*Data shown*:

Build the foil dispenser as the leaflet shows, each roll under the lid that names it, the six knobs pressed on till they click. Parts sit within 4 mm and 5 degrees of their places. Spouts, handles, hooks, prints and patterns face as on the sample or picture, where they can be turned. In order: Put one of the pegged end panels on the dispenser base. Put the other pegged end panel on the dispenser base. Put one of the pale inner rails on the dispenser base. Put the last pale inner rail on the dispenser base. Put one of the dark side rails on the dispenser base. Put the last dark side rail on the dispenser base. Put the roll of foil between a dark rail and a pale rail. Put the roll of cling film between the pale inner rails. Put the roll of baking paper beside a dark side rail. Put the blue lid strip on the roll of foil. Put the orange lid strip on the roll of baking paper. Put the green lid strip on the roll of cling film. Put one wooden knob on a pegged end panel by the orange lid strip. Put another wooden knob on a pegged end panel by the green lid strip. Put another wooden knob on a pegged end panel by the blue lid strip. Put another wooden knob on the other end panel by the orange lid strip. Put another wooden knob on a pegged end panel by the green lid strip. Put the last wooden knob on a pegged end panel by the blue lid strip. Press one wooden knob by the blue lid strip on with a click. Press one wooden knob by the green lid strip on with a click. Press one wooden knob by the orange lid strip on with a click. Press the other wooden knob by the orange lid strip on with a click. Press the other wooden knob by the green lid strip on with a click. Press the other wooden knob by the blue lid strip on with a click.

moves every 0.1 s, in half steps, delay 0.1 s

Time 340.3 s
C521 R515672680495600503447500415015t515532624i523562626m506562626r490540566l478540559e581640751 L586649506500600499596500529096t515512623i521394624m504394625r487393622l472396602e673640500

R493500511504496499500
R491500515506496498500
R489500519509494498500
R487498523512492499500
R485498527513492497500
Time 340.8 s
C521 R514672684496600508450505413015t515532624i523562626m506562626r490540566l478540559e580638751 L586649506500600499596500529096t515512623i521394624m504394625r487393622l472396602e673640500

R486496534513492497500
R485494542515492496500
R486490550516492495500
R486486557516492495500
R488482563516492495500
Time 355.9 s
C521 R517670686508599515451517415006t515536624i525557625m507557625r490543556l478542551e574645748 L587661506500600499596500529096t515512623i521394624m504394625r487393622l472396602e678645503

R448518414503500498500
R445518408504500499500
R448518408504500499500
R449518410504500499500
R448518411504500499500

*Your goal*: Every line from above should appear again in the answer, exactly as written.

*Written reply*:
Build the foil dispenser as the leaflet shows, each roll under the lid that names it, the six knobs pressed on till they click. Parts sit within 4 mm and 5 degrees of their places. Spouts, handles, hooks, prints and patterns face as on the sample or picture, where they can be turned. In order: Put one of the pegged end panels on the dispenser base. Put the other pegged end panel on the dispenser base. Put one of the pale inner rails on the dispenser base. Put the last pale inner rail on the dispenser base. Put one of the dark side rails on the dispenser base. Put the last dark side rail on the dispenser base. Put the roll of foil between a dark rail and a pale rail. Put the roll of cling film between the pale inner rails. Put the roll of baking paper beside a dark side rail. Put the blue lid strip on the roll of foil. Put the orange lid strip on the roll of baking paper. Put the green lid strip on the roll of cling film. Put one wooden knob on a pegged end panel by the orange lid strip. Put another wooden knob on a pegged end panel by the green lid strip. Put another wooden knob on a pegged end panel by the blue lid strip. Put another wooden knob on the other end panel by the orange lid strip. Put another wooden knob on a pegged end panel by the green lid strip. Put the last wooden knob on a pegged end panel by the blue lid strip. Press one wooden knob by the blue lid strip on with a click. Press one wooden knob by the green lid strip on with a click. Press one wooden knob by the orange lid strip on with a click. Press the other wooden knob by the orange lid strip on with a click. Press the other wooden knob by the green lid strip on with a click. Press the other wooden knob by the blue lid strip on with a click.

moves every 0.1 s, in half steps, delay 0.1 s

Time 340.3 s
C521 R515672680495600503447500415015t515532624i523562626m506562626r490540566l478540559e581640751 L586649506500600499596500529096t515512623i521394624m504394625r487393622l472396602e673640500

R493500511504496499500
R491500515506496498500
R489500519509494498500
R487498523512492499500
R485498527513492497500
Time 340.8 s
C521 R514672684496600508450505413015t515532624i523562626m506562626r490540566l478540559e580638751 L586649506500600499596500529096t515512623i521394624m504394625r487393622l472396602e673640500

R486496534513492497500
R485494542515492496500
R486490550516492495500
R486486557516492495500
R488482563516492495500
Time 355.9 s
C521 R517670686508599515451517415006t515536624i525557625m507557625r490543556l478542551e574645748 L587661506500600499596500529096t515512623i521394624m504394625r487393622l472396602e678645503

R448518414503500498500
R445518408504500499500
R448518408504500499500
R449518410504500499500
R448518411504500499500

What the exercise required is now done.